Noi disabili e il desiderio di diventare autonomi

Farsi degli amici, trovare un lavoro, incontrare l'amore. Entrare nell'età adulta, per le persone con deficit visivi, uditivi, motori, significa affermare la propria indipendenza al di fuori del nido della famiglia. Un percorso difficile ma fondamentale, in cui la Lega del Filo d'Oro gioca un ruolo di primo piano. Come raccontano Paola, Stefania e Francesco 

Cosa vuol dire per le persone disabili diventare adulti? Dove possono trovare dignità e autonomia? Esplorare la disabilità nel nostro itinerario per l’Italia insieme alla Lega del Filo d’Oro, può rappresentare un’avventura capace di farci scoprire un’inedita forza vitale e ribaltare molti luoghi comuni. Incontrando le persone adulte sordocieche della Lega del Filo d’Oro, non posso non constatare come la loro condizione si frantumi contro situazioni governate dall’orgoglio e da una dignità che sostituisce, e supera, competenze e abilità.   

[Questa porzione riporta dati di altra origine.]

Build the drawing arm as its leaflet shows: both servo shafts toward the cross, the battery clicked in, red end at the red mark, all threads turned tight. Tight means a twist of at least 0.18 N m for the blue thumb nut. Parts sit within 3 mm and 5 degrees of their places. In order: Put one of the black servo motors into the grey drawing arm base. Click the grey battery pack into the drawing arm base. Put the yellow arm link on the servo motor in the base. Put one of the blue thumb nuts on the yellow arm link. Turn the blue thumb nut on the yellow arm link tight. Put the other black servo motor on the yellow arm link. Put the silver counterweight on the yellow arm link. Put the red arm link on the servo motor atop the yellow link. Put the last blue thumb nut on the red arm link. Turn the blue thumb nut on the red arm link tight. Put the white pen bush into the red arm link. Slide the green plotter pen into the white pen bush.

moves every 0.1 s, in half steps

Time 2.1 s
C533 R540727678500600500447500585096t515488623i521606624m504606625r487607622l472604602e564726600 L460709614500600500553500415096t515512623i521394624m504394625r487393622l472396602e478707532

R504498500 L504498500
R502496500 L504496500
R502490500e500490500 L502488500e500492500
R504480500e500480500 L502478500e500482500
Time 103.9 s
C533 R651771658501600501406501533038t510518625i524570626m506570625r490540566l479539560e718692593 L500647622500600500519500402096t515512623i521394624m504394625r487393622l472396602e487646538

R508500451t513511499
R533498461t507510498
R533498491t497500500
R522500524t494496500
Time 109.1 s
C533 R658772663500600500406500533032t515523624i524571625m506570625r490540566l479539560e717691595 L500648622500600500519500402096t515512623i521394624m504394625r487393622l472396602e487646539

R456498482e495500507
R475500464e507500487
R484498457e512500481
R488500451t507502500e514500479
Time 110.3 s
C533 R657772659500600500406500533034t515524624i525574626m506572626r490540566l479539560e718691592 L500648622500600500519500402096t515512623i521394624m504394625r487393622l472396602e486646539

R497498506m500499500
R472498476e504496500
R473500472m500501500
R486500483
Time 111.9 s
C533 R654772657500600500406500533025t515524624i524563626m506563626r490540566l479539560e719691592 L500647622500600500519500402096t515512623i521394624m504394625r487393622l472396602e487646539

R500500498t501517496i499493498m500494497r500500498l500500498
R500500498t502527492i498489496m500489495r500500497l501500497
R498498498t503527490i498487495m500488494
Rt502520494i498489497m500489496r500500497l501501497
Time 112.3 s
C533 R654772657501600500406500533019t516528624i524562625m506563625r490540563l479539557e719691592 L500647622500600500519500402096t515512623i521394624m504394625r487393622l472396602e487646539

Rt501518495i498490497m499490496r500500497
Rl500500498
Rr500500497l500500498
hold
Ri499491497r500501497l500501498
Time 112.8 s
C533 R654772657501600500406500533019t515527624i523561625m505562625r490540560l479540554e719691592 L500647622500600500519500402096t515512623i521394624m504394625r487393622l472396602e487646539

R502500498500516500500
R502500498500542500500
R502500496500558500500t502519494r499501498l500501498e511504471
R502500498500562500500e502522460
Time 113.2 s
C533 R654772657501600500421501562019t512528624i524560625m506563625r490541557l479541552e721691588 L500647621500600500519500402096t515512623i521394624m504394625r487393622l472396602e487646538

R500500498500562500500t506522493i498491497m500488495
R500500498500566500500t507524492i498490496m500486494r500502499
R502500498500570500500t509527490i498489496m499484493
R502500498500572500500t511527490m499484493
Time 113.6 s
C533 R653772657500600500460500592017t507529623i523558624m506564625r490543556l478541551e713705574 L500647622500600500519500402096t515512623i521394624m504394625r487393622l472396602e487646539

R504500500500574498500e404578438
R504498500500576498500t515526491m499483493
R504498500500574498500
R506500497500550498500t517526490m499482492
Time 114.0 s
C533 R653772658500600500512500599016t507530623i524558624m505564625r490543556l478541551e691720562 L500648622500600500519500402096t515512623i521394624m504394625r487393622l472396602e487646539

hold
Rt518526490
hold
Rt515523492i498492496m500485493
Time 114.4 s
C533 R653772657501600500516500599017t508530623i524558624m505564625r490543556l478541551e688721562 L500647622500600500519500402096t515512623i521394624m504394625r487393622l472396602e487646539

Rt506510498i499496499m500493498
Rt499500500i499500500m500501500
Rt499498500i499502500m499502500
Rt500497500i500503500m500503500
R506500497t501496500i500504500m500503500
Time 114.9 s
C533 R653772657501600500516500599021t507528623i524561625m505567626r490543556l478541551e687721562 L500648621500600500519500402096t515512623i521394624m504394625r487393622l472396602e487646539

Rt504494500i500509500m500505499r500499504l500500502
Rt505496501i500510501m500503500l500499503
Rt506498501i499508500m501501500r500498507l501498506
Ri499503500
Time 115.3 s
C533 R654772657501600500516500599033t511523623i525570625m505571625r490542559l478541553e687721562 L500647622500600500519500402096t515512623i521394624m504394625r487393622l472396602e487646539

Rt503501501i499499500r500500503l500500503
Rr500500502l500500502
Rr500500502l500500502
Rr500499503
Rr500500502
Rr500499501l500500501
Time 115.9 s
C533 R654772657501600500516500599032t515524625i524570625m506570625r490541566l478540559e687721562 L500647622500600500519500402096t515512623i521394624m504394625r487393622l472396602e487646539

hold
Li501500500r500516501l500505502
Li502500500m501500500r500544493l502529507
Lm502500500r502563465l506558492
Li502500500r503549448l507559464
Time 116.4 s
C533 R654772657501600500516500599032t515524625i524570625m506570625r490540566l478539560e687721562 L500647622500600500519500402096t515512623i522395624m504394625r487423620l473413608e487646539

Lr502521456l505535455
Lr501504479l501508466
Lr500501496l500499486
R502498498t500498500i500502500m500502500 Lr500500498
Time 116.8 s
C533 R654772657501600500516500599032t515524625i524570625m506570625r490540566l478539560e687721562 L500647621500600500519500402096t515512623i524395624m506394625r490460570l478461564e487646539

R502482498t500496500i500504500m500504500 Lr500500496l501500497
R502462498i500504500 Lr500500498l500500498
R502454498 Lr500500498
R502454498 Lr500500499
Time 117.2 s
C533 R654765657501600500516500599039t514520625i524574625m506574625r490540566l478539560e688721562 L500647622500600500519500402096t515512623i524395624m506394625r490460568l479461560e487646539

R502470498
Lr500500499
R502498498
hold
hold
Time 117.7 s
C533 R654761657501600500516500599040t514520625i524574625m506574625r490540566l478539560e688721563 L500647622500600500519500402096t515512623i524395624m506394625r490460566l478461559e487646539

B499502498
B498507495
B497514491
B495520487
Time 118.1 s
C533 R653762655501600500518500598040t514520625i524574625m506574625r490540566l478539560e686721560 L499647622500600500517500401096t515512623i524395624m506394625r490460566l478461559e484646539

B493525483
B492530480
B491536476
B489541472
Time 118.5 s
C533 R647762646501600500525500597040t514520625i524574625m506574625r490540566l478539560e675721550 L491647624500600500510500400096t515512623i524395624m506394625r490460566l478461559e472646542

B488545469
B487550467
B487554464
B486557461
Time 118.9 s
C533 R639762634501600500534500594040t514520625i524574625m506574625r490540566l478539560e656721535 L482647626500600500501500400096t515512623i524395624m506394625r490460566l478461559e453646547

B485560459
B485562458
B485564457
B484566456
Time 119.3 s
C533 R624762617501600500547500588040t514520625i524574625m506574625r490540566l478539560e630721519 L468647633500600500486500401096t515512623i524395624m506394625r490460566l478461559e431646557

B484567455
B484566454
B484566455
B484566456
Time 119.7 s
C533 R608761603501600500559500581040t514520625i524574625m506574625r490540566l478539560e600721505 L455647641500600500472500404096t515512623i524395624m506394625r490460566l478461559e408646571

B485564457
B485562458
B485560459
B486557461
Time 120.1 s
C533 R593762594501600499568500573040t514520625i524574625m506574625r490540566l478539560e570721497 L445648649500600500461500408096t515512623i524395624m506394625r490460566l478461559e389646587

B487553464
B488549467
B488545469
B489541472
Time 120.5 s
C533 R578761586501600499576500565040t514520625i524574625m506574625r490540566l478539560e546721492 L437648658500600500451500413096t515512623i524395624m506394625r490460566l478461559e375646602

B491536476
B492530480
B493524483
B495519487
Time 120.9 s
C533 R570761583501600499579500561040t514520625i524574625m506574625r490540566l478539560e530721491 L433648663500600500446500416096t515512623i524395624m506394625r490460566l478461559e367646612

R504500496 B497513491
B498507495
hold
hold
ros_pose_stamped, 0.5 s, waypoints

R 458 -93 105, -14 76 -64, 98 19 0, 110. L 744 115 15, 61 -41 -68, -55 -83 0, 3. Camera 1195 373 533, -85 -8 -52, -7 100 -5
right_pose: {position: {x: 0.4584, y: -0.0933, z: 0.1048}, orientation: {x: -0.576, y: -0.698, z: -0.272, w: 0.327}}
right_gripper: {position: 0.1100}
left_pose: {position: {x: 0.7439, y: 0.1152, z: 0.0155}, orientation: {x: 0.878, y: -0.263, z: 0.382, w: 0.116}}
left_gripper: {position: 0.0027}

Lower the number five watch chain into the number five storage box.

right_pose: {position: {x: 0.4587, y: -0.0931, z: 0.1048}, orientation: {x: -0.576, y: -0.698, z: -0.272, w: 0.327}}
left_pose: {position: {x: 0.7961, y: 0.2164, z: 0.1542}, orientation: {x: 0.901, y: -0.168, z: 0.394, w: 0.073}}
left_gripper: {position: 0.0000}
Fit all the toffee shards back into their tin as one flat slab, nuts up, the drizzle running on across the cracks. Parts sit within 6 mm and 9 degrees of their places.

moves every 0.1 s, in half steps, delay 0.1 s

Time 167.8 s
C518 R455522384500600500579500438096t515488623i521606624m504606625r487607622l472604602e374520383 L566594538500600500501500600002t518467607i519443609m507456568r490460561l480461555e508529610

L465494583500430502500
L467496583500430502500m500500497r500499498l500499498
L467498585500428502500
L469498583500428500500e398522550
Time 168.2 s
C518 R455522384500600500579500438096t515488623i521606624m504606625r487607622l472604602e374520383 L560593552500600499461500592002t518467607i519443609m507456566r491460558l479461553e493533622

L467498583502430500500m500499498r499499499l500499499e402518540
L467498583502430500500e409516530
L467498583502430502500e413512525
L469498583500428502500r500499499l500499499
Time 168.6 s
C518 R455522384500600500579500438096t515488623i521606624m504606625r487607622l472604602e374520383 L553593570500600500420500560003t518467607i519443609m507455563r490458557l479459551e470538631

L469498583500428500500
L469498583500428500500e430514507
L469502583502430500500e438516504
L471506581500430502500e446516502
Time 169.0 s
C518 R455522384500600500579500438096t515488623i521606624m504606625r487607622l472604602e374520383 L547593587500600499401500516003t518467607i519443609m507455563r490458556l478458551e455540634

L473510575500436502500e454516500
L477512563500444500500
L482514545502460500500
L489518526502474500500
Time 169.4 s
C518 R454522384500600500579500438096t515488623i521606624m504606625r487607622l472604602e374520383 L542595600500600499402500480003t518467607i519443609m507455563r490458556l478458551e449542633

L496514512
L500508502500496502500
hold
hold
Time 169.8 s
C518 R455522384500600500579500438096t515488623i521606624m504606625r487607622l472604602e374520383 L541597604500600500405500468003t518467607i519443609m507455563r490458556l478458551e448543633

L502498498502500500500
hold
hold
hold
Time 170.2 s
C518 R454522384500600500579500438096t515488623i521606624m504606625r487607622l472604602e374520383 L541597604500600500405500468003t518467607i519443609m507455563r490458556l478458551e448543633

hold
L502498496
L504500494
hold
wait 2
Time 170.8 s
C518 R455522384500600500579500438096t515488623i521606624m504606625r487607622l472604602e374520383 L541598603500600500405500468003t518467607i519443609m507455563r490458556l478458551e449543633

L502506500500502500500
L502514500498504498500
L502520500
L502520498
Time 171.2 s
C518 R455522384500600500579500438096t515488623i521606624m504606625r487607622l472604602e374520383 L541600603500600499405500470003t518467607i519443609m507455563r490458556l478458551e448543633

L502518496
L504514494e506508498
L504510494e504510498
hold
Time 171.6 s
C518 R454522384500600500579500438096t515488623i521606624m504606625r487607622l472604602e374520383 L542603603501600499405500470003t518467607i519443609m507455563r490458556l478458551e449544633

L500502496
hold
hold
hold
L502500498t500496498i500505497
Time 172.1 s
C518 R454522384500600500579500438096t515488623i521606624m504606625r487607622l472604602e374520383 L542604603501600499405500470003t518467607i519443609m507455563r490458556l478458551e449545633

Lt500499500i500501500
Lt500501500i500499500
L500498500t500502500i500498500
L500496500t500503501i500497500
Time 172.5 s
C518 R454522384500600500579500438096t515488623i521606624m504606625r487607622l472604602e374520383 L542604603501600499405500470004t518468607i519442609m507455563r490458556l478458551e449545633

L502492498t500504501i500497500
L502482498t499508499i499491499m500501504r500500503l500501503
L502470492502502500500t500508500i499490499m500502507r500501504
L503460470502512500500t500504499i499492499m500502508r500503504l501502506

Tutti possono ambire all’autodeterminazione

«Diventare adulti significa ambire all’autonomia, riuscire cioè ad affermare un proprio ruolo al di là del nido sicuro della famiglia. Altro obiettivo a cui tutti tendiamo in modo consapevole o inconsapevole è quello dell’autodeterminazione: quel diritto di scelta che appartiene a ciascuno di noi e trasforma le esistenze in progetti, strade da percorrere con obiettivi concreti e misurabili». Nicoletta Marconi da 27 anni è psicologa presso il Centro di Riabilitazione della Lega del Filo d’Oro di Osimo, sede nazionale dell’associazione. Qui un’equipe di esperti tra operatori, medici specialisti, psicologi e terapisti, lavora con al centro la persona sordocieca per cucire addosso a ogni ospite un abito su misura. «Il nostro obiettivo è quello di portare le persone con sordocecità fuori dal silenzio in cui sono rinchiuse e costruire insieme a loro un progetto di vita il più possibile autonomo, in base alle capacità residue su cui scommettiamo».

Ci vuole intuito e, spesso, forza visionaria. «Siamo noi a credere in loro, molto più di quanto loro stessi non facciano» commenta Patrizia Ceccarani, direttore tecnico scientifico dell’Associazione. «Si può imparare sempre, fino all’ultimo giorno di vita. Occorre dare fiducia, osare, perché ogni individuo è unico. E anche chi ha una disabilità grave o severa deve poter compiere delle scelte. Significa spingere la persona a un obiettivo di crescita che tenga conto delle difficoltà, ma in cui possa respirare il senso di un cammino, fatto di tanti piccoli passi ma tutti importanti: dall’imparare come si tiene un cucchiaio a scrivere al computer. Quei passi che trasformano le esistenze in un’evoluzione continua». Come testimoniano le storie che abbiamo raccolto.   

Paola: «Ora posso esprimere il mondo che ho dentro» 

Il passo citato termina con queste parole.